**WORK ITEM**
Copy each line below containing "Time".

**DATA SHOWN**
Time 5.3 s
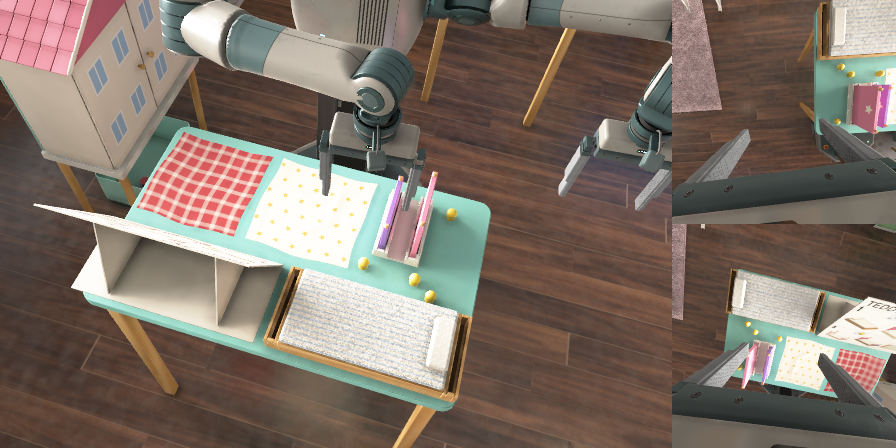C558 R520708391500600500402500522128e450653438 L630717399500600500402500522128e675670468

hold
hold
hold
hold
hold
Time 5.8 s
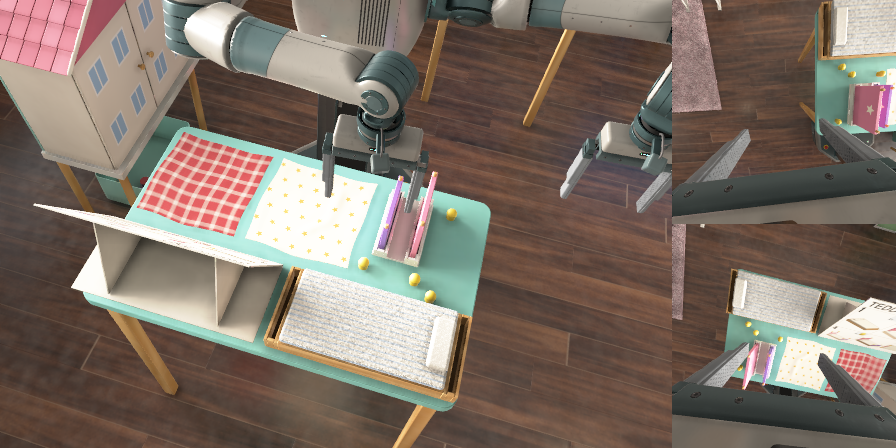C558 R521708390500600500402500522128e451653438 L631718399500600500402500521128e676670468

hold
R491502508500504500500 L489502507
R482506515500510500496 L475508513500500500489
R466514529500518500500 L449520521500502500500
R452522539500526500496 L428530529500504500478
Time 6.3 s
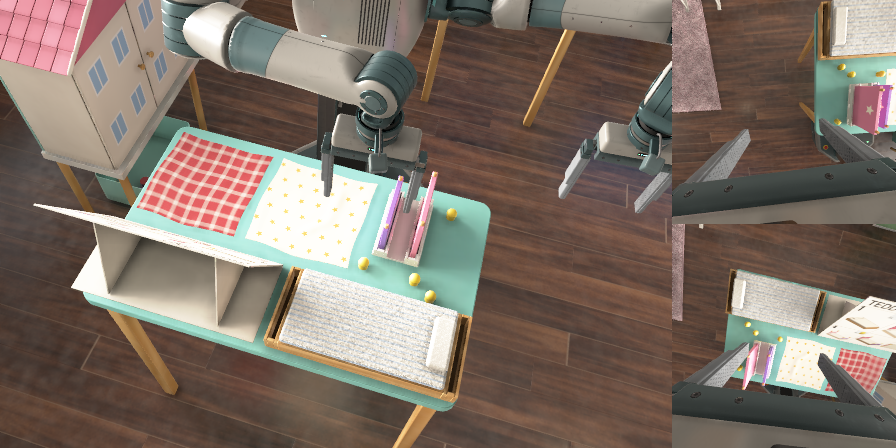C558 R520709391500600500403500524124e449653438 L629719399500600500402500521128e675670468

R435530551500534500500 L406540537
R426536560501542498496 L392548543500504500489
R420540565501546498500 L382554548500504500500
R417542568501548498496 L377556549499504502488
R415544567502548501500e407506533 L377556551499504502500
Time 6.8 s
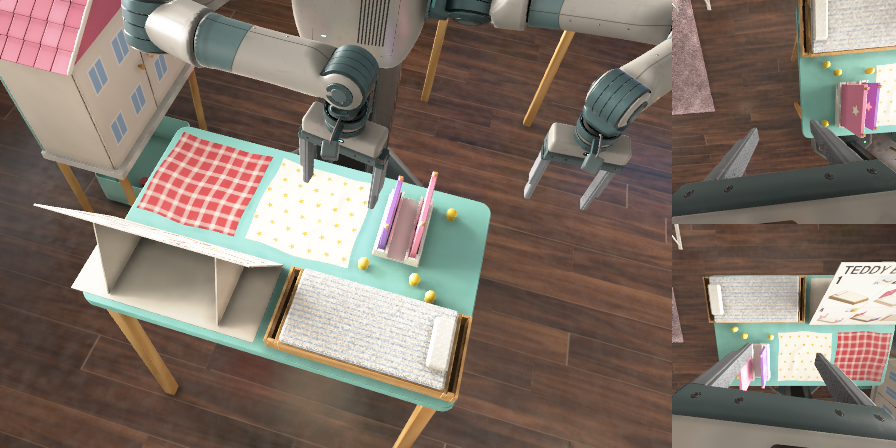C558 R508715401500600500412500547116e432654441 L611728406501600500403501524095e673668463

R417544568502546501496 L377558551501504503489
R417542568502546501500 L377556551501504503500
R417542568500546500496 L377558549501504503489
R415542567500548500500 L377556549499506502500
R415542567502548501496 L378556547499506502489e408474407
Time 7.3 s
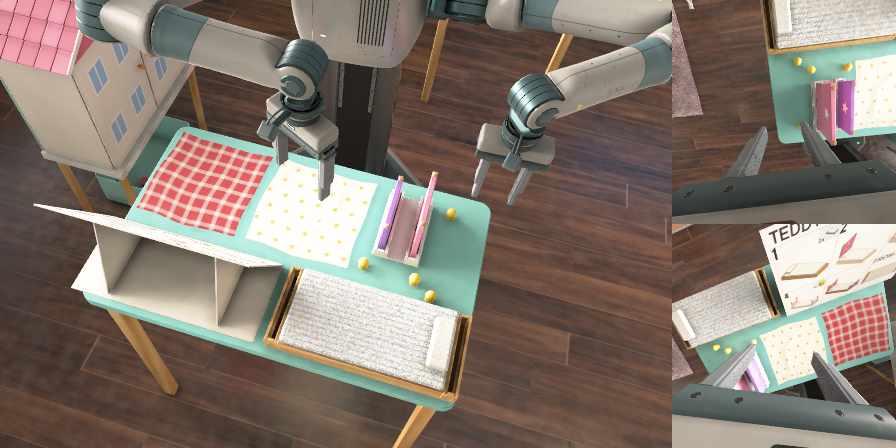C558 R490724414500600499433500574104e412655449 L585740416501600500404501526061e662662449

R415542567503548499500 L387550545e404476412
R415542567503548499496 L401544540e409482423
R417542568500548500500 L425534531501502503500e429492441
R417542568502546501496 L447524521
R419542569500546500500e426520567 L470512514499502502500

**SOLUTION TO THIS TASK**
Time 5.3 s
Time 5.8 s
Time 6.3 s
Time 6.8 s
Time 7.3 s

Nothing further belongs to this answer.